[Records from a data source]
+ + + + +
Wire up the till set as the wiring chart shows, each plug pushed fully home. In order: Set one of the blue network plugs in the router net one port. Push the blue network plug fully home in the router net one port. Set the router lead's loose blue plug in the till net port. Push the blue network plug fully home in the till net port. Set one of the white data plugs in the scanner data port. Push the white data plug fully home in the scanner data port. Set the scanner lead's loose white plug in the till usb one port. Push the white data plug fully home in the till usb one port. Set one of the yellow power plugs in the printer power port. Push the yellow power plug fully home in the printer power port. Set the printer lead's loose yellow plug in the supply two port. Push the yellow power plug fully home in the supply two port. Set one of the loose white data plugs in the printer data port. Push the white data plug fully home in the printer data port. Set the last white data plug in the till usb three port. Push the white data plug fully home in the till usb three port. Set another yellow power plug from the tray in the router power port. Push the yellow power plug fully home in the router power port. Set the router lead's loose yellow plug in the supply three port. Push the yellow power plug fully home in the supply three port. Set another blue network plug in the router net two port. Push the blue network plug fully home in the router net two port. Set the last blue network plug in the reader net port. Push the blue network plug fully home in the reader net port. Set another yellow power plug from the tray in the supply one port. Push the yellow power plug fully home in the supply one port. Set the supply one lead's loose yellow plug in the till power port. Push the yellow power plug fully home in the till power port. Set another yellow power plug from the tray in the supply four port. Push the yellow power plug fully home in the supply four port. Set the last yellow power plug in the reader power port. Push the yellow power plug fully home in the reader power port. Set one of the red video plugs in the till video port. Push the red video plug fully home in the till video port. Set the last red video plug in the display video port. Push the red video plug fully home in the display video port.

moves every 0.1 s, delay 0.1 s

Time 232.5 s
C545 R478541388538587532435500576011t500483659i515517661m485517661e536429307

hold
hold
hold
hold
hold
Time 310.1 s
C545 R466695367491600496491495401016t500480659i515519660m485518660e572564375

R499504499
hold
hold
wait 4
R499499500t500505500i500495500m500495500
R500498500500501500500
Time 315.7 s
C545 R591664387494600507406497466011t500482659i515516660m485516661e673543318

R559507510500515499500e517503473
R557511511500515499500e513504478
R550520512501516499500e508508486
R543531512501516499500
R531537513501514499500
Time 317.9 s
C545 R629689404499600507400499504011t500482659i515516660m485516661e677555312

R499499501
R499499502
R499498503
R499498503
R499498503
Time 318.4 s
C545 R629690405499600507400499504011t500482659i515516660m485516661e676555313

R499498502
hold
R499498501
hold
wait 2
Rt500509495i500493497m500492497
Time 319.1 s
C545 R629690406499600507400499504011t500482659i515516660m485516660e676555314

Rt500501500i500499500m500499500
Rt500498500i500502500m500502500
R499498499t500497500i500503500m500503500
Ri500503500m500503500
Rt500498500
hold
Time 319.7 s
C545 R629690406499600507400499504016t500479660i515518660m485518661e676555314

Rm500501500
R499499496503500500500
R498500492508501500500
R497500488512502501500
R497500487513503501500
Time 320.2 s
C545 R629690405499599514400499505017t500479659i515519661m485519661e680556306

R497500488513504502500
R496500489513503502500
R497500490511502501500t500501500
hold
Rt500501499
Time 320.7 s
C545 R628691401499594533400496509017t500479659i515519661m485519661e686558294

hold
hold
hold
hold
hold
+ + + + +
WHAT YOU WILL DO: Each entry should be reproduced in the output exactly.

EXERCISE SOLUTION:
Wire up the till set as the wiring chart shows, each plug pushed fully home. In order: Set one of the blue network plugs in the router net one port. Push the blue network plug fully home in the router net one port. Set the router lead's loose blue plug in the till net port. Push the blue network plug fully home in the till net port. Set one of the white data plugs in the scanner data port. Push the white data plug fully home in the scanner data port. Set the scanner lead's loose white plug in the till usb one port. Push the white data plug fully home in the till usb one port. Set one of the yellow power plugs in the printer power port. Push the yellow power plug fully home in the printer power port. Set the printer lead's loose yellow plug in the supply two port. Push the yellow power plug fully home in the supply two port. Set one of the loose white data plugs in the printer data port. Push the white data plug fully home in the printer data port. Set the last white data plug in the till usb three port. Push the white data plug fully home in the till usb three port. Set another yellow power plug from the tray in the router power port. Push the yellow power plug fully home in the router power port. Set the router lead's loose yellow plug in the supply three port. Push the yellow power plug fully home in the supply three port. Set another blue network plug in the router net two port. Push the blue network plug fully home in the router net two port. Set the last blue network plug in the reader net port. Push the blue network plug fully home in the reader net port. Set another yellow power plug from the tray in the supply one port. Push the yellow power plug fully home in the supply one port. Set the supply one lead's loose yellow plug in the till power port. Push the yellow power plug fully home in the till power port. Set another yellow power plug from the tray in the supply four port. Push the yellow power plug fully home in the supply four port. Set the last yellow power plug in the reader power port. Push the yellow power plug fully home in the reader power port. Set one of the red video plugs in the till video port. Push the red video plug fully home in the till video port. Set the last red video plug in the display video port. Push the red video plug fully home in the display video port.

moves every 0.1 s, delay 0.1 s

Time 232.5 s
C545 R478541388538587532435500576011t500483659i515517661m485517661e536429307

hold
hold
hold
hold
hold
Time 310.1 s
C545 R466695367491600496491495401016t500480659i515519660m485518660e572564375

R499504499
hold
hold
wait 4
R499499500t500505500i500495500m500495500
R500498500500501500500
Time 315.7 s
C545 R591664387494600507406497466011t500482659i515516660m485516661e673543318

R559507510500515499500e517503473
R557511511500515499500e513504478
R550520512501516499500e508508486
R543531512501516499500
R531537513501514499500
Time 317.9 s
C545 R629689404499600507400499504011t500482659i515516660m485516661e677555312

R499499501
R499499502
R499498503
R499498503
R499498503
Time 318.4 s
C545 R629690405499600507400499504011t500482659i515516660m485516661e676555313

R499498502
hold
R499498501
hold
wait 2
Rt500509495i500493497m500492497
Time 319.1 s
C545 R629690406499600507400499504011t500482659i515516660m485516660e676555314

Rt500501500i500499500m500499500
Rt500498500i500502500m500502500
R499498499t500497500i500503500m500503500
Ri500503500m500503500
Rt500498500
hold
Time 319.7 s
C545 R629690406499600507400499504016t500479660i515518660m485518661e676555314

Rm500501500
R499499496503500500500
R498500492508501500500
R497500488512502501500
R497500487513503501500
Time 320.2 s
C545 R629690405499599514400499505017t500479659i515519661m485519661e680556306

R497500488513504502500
R496500489513503502500
R497500490511502501500t500501500
hold
Rt500501499
Time 320.7 s
C545 R628691401499594533400496509017t500479659i515519661m485519661e686558294

hold
hold
hold
hold
hold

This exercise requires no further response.